Note:
Cerita ini hanya fiktif belaka. Jangan apa-apa terlalu disama-samakan dengan dunia nyata. Enjoy aja, oke?
Jangan lupa dispam-spam komennya, vote-nya juga.
Maksa gue nih bruhh....Happy Reading! Muach!
__________
Pintu utama dibukakan satpam setelah Bhaga dan Almira menginjakkan kaki mereka di lantai depan lobi bangunan tinggi ini.
Dua resepsionis dengan berbeda gender, memperhatikan pasangan itu yang semakin mendekat berjalan untuk melewati mereka.
"Siapa, Bo?" tanya resepsionis pria dengan berbisik kepada sejawatnya yang tak digubris.
"Selamat pagi, Pak!" Dua resepsionis itu menyapa atasan mereka dengan 3S (Sapa, Senyum, Salam). Bhaga hanya mengangguk seraya tersenyum tipis, sedangkan Almira, ia menganggukkan kepala dengan sopan dengan senyuman ramah perempuan itu berikan.
"Sapose, tuh, yang digandeng? Bininya, bukan? Bening bener, deh."
"Iya, keknya. Pak Albar waktu itu, nunjukin foto Pak Bhaga sama istrinya pas kita ngumpul di Mojok Ngerumpi. Cantik banget, emang. Nggak kaleng-kaleng pilihan mantan calon laki gue." Resepsionis perempuan itu menggeleng takjub.
Si resepsionis pria bergidik mendengar kehaluan perempuan itu. "Nyebut lo, Malika. Fitnah itu namanya, dosa. Digrogot bininya tau rasa lo!"
Perempuan itu mengernyit. "Di kalimat mana gue ada fitnah?"
"Nggak mau sebut, ntar gue juga kena dosanya." Resepsionis pria itu mengangkat kedua tangan tak ingin ikut campur.
Resepsionis perempuan memutar bola mata, jengkel. Begini, nih, kalau punya temen kerja belum sembuh kejiwaannya udah diliarin. "Apaan banget lo, Dung! Dasar, Dudung!"
"Mulut tolong dijaga ... Dude, panggil Baginda ini Dude." Ia menunjukan name tag miliknya. Menyesal pria itu sudah memberi tahu namanya dulu. Geram kali, ah.
"Okay, yes, Dude!" ucap perempuan itu dengan malas seraya memainkan kuku cantiknya yang baru di-mani-pedi.
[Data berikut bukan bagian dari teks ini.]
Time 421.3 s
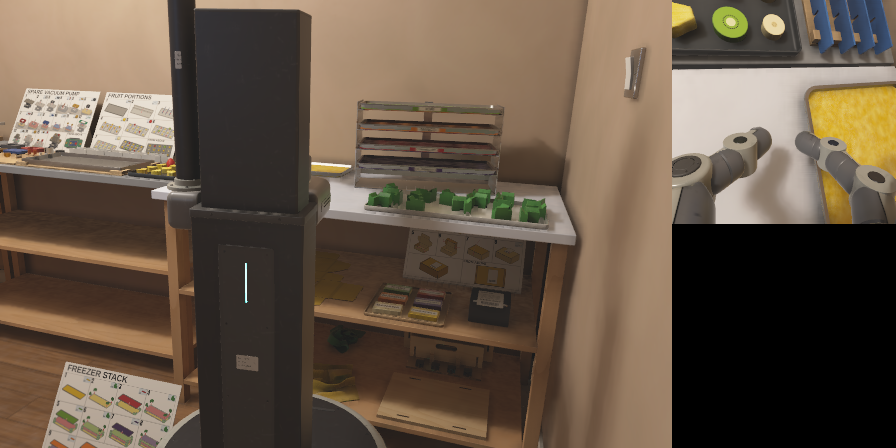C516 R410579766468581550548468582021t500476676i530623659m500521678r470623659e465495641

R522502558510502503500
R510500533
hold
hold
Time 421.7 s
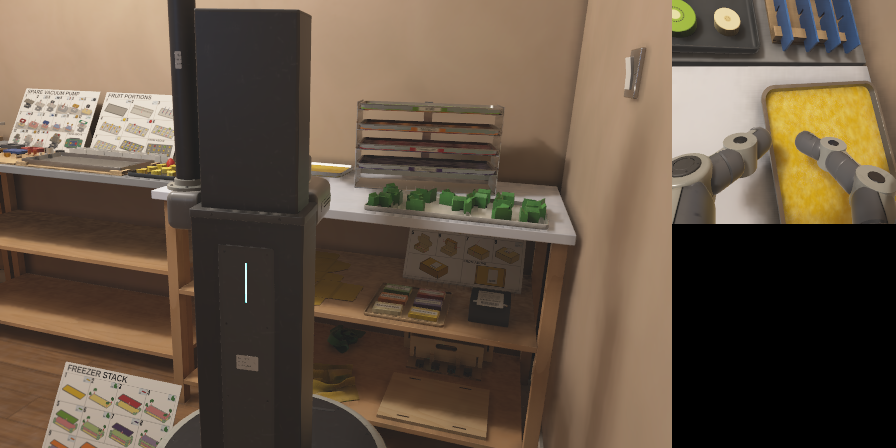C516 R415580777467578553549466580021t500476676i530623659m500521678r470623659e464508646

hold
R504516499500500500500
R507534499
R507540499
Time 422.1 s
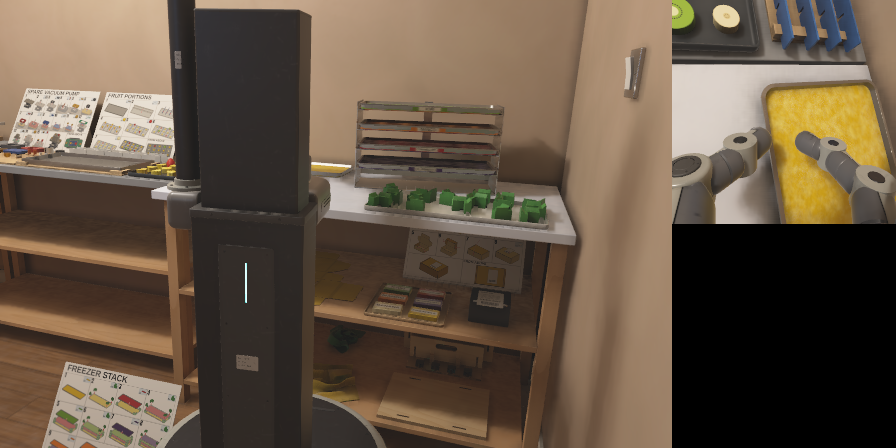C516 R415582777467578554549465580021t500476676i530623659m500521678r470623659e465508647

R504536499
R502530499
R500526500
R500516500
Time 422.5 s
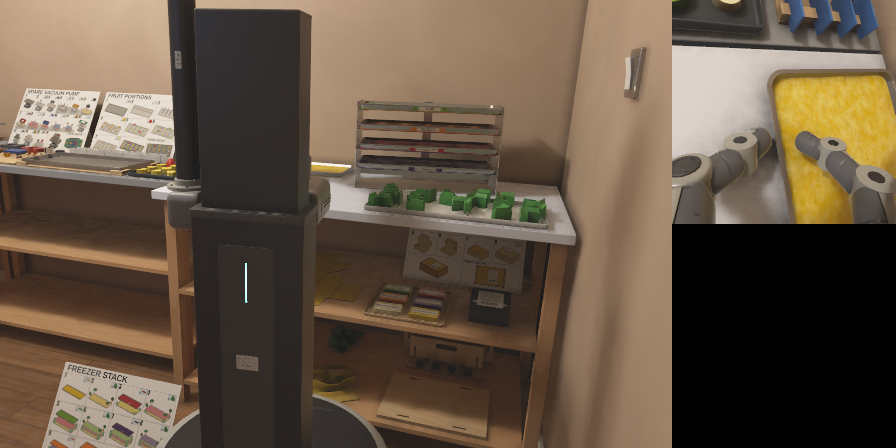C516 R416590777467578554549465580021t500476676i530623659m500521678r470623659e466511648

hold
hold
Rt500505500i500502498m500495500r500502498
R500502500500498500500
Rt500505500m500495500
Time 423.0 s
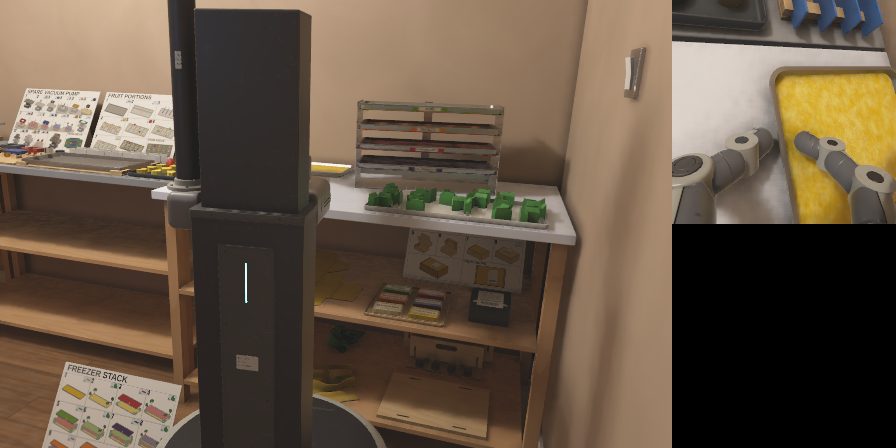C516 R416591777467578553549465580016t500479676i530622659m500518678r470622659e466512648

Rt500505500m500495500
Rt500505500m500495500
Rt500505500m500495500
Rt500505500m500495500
"LOL. Du-de, not Dude!" Bak aktor papan giles, Dude mahir memainkan mimik wajahnya. Berpura-pura tertawa lalu berubah serius. Benar-benar seperti pasien lepas.
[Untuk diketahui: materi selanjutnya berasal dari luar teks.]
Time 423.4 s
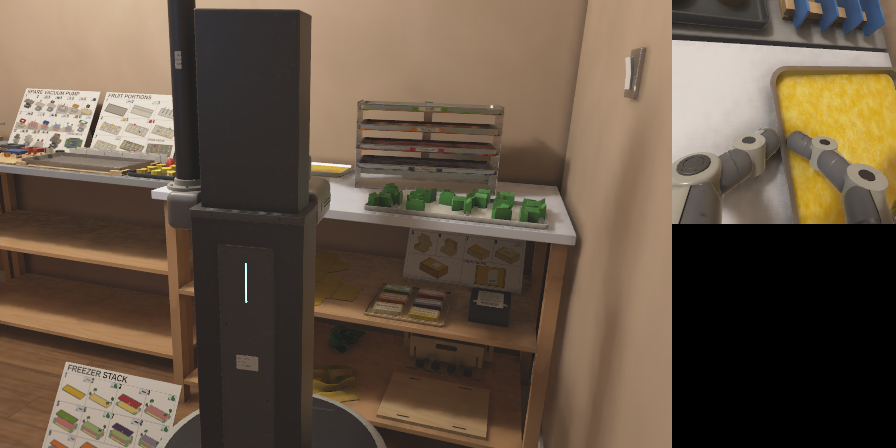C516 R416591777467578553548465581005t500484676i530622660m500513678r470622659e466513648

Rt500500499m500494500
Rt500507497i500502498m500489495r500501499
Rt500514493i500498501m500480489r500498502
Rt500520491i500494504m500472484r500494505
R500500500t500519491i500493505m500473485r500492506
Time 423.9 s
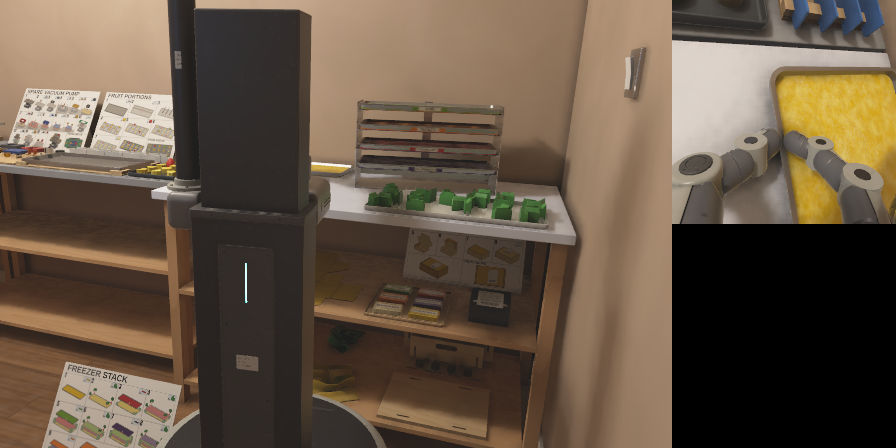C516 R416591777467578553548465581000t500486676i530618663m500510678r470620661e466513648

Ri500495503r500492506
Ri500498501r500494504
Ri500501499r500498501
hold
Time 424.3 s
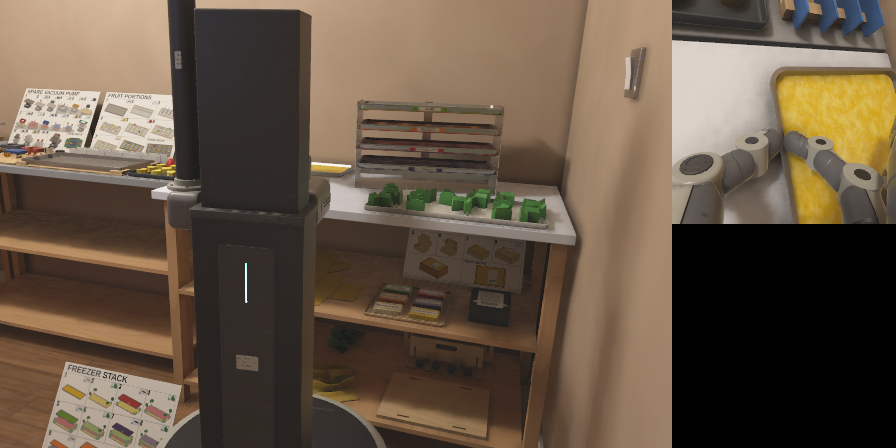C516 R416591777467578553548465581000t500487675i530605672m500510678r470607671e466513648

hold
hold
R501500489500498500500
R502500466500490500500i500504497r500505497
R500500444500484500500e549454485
"Kenapa, sih, pagi-pagi udah ribut aja kalian? Kerja, kerja yang bener. Kalo masih suka ribut, sih, katanya bisa jadi jodoh, ya. Cocok kalian."
Pak Albar mampir sebentar setelah baru datang ke kantor. Pria itu tertawa puas di sepanjang jalan kala mengingat wajah dua resepsionis itu yang seakan-akan ingin muntah mendengar perkataanya barusan.
Dude mengetuk-ngetuk ujung meja. Amit-amit. Amit-amit.
"Gue, sama elo? Idih, nggak mungkin! Jauh-jauh, deh, yaaw." Dude menggeser dirinya lebih kepinggir.
Sabar-sabarin aja kerja sama orang over ekspresif. "Siapa juga yang mau sama lo, Dudung. Pak Albar, tuh, kandidat yang cocok buat gue, not like you!" jelas perempuan itu sok sabar.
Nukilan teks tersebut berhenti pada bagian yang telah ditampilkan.